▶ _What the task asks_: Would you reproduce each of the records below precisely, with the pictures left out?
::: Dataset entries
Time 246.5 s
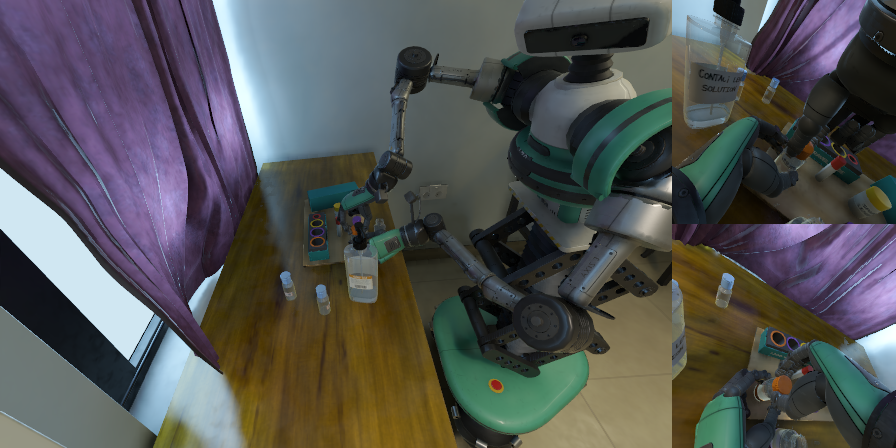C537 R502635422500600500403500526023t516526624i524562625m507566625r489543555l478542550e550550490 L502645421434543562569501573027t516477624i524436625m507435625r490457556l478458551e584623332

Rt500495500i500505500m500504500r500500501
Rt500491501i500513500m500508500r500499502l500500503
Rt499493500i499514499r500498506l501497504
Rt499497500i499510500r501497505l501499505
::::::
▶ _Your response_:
Time 246.5 s
C537 R502635422500600500403500526023t516526624i524562625m507566625r489543555l478542550e550550490 L502645421434543562569501573027t516477624i524436625m507435625r490457556l478458551e584623332

Rt500495500i500505500m500504500r500500501
Rt500491501i500513500m500508500r500499502l500500503
Rt499493500i499514499r500498506l501497504
Rt499497500i499510500r501497505l501499505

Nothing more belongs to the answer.